C’est une grande question que vous posez-là. L’Union pour la Méditerranée, c’est un long processus qui rassemble 43 Etats membres qui ont décidé en 2008, dans le prolongement du processus de Barcelone, de continuer de travailler pour renforcer le partenariat euro-méditerranéen.
Quel est le plus important à faire maintenant?
Le plus important aujourd’hui, à mon sens, c’est de construire ce partenariat avec pragmatisme, réalisme et avec bien entendu du travail.
Où se situe votre action?
L’action est centrée aujourd’hui sur des thématiques concrètes pour faire en sorte que nous puissions construire des solidarités régionales.
Parfois aussi sous régionales, parce que nous n’avons pas toujours besoin, à 43 membres, du même rythme. Il y aura des géométries variables.
Des résultats?
Le plus important, c’est d’avancer dans la construction de ces solidarités et activités régionales. De ce point de vue, je peux vous dire que l’Union pour la Méditerranée a développé trente projets, d’une valeur de 4,5 milliards d’euros, qui se déploient dans l’ensemble du Sud de la Méditerranée avec le partenariat du Nord et qui incluent un grand nombre d’acteurs de la coopération, que ce soit les gouvernements ou les organisations non gouvernementales.
Quelles parts dans ces projets des secteurs publics et privés?
Je suis heureux de noter que, dans nos projets, 50% sont faits avec des institutions publiques et 50% avec des institutions non publiques, le secteur privé, la société civile, les universités, etc.
Quels sont les obstacles à cette construction?
Je pense que nous sommes tous conscients des obstacles qui sont liés à un certain nombre de problèmes politiques qui existent dans notre région. Il faut en prendre acte.
Mais je crois que ce qui est important, c’est de rester fidèle à un objectif de construction du partenariat euro-méditerranéen. Ensuite, il s’agit de voir comment, en cas de géométrie variable, nous pouvons encourager des Etats à aller de l’avant pour augmenter le taux d’intégration régionale.
Il est certain que les défis sont grands. Comment les relever, du moins en partie?
Vous savez, quand nous voyons aujourd’hui les multiples défis auxquels la région est confrontée, ce qui est frappant, c’est qu’il n’y a pas un seul défi qui puisse être traité par un pays isolément. Les défis sont régionaux.
Qu’en est-il alors des solutions?
Elles doivent être régionales. Je considère que le temps d’accélérer le processus d’intégration régionale est venu.
Je formule le souhait que cette intégration régionale puisse se développer avant tout au Maghreb, considérant l’ensemble des potentiels qui existent dans notre région, pour faire face aux défis. Nous voyons la situation actuelle en Libye, ce que cela génère comme défis supplémentaires, notamment sur le plan sécuritaire.

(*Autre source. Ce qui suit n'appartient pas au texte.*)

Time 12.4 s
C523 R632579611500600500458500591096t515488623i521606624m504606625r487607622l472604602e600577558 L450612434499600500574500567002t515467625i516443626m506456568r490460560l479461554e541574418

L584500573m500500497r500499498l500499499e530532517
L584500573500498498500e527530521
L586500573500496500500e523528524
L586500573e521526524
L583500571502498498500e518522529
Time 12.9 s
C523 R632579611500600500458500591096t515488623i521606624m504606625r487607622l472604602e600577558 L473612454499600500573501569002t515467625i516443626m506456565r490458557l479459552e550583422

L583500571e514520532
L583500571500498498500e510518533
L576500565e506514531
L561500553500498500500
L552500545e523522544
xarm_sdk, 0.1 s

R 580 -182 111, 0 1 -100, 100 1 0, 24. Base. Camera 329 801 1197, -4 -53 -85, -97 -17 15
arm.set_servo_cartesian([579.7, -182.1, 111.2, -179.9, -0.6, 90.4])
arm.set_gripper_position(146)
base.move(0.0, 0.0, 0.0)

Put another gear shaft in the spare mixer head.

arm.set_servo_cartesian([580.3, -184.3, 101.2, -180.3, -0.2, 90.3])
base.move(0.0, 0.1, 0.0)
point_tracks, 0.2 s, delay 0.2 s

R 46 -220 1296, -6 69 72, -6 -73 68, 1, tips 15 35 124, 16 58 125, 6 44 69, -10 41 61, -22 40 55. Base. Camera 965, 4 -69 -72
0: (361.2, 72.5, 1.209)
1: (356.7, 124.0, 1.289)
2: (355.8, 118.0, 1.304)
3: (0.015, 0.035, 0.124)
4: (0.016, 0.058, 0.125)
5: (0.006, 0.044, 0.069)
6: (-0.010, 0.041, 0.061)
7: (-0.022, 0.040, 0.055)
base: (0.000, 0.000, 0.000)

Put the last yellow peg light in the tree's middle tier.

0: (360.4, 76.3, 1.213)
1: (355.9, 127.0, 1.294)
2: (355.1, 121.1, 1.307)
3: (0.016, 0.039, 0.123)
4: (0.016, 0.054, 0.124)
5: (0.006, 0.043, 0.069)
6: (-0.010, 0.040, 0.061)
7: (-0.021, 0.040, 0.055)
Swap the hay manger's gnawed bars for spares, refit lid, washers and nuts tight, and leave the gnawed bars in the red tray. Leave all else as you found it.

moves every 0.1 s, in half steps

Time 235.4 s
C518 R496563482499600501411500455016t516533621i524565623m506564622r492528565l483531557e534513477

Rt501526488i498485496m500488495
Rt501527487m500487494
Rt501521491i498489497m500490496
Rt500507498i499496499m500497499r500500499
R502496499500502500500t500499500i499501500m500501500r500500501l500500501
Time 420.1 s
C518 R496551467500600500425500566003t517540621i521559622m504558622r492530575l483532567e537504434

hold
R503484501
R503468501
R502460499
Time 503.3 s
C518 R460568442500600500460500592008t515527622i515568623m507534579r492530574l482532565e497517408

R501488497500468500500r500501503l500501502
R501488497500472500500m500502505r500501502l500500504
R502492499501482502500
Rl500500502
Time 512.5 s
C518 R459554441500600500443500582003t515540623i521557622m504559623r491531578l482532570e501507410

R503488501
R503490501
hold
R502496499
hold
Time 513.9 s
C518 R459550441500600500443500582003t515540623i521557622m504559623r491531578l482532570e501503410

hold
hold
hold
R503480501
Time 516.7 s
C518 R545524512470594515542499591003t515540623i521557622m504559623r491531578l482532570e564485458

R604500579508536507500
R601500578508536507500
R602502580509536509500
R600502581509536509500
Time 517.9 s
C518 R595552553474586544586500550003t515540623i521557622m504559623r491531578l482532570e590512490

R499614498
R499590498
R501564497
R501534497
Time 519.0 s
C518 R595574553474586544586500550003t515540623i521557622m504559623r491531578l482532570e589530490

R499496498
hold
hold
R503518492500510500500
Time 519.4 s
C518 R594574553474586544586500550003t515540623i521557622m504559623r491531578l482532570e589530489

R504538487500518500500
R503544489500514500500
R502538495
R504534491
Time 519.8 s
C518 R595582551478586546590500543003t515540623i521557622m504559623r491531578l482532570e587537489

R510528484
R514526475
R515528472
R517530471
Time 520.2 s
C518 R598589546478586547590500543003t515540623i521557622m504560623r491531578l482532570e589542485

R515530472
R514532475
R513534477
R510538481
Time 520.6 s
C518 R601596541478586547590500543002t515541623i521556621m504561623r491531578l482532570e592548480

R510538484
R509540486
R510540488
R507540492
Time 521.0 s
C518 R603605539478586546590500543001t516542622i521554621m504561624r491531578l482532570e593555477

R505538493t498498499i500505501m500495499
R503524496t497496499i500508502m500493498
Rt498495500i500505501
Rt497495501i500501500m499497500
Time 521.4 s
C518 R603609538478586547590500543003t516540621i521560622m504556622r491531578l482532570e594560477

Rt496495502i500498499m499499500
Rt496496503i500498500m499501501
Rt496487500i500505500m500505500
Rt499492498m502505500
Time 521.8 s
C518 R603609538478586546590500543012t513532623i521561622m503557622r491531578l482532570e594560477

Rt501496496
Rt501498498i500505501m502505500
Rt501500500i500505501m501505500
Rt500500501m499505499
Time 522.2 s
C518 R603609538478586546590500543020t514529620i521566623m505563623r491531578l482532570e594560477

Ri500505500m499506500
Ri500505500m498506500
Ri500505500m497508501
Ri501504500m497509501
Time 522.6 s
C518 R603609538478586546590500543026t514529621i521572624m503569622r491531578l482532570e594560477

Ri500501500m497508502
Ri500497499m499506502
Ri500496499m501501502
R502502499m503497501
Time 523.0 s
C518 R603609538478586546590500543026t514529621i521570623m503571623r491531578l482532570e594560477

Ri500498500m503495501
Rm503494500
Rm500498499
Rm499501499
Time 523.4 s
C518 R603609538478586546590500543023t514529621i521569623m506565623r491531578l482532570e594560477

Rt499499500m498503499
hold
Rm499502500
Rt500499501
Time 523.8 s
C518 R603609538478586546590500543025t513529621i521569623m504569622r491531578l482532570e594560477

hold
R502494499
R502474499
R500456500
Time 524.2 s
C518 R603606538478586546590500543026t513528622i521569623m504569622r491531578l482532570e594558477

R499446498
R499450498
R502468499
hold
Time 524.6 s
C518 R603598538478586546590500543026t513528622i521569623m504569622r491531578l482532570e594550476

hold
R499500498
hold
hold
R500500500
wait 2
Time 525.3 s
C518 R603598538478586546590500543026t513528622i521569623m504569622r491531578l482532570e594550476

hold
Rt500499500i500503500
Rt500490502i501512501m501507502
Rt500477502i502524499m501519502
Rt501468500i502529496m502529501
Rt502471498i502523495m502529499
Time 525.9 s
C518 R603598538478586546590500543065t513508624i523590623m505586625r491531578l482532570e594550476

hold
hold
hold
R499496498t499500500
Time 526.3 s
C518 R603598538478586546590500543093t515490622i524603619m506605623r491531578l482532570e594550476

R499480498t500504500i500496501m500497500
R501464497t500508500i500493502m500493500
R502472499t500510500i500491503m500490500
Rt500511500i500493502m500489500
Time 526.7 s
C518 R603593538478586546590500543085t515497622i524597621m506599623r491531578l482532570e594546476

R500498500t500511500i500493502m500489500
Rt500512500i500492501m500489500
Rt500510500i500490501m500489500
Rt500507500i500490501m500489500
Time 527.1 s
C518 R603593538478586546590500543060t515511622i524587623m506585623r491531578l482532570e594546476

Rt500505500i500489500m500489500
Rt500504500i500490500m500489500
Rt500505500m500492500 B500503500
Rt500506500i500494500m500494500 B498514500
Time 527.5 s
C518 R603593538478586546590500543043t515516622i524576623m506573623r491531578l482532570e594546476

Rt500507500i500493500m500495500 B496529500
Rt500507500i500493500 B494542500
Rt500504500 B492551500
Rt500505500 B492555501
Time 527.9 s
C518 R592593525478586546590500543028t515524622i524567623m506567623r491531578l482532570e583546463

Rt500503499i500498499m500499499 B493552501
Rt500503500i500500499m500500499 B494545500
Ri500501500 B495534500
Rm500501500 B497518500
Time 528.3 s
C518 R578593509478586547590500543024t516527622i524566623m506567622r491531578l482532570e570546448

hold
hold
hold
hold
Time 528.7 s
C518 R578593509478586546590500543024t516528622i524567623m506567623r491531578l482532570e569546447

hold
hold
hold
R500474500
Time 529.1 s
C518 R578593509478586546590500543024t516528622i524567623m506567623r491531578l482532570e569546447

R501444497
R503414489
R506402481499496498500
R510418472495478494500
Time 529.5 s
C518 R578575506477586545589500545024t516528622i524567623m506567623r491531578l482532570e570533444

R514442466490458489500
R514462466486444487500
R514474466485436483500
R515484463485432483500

Quelle appréciation faites-vous du lancement de trois plates-formes de dialogue et de coopération en matière d’énergie, dans le cadre justement de l’UPM?
Ce lancement est exactement l’illustration de la démarche que nous avons évoquée, qui est celle de pouvoir montrer ce que nous pouvons faire dans le domaine de l’énergie et dans d’autres comme l’eau, l’environnement et l’éducation, pour construire des solidarités régionales, des interconnexions, avec la participation de tous les acteurs et faire des coopérations régionales ou sous-régionales.
Dans le domaine de l’énergie?
Dans ce domaine précis, nous avons bien vu que, aussi bien dans le domaine des énergies renouvelables que dans ceux des interconnexions et du gaz, il y a schématiquement trois grands corridors ou couloirs: un corridor occidental maroco-ibérique, un autre central algéro-tuniso-italien et un corridor oriental. Cela renvoie à ce que j’ai dit sur la possibilité et l’intérêt d’avoir parfois des approches sous-régionales pour essayer d’aller plus loin dans des espaces régionaux, mais qui doivent s’insérer dans des visions globales. C’est le point sur lequel j’insiste beaucoup.
Et si on les voyait isolément, sans intégrer, par exemple, la dimension africaine?
Là, on perd la dimension générale qui est le cadre euro-méditerranéen à propos duquel je voudrais dire qu’il ne faut pas s’arrêter uniquement au cadre euro-méditerranéen stricto sensu, mais aussi pouvoir intégrer la dimension africaine. Je crois qu’un pays comme le Maroc est très bien placé pour montrer combien une dynamique lancée peut être un véritable trait d’union entre l’Europe, la Méditerranée et l’Afrique.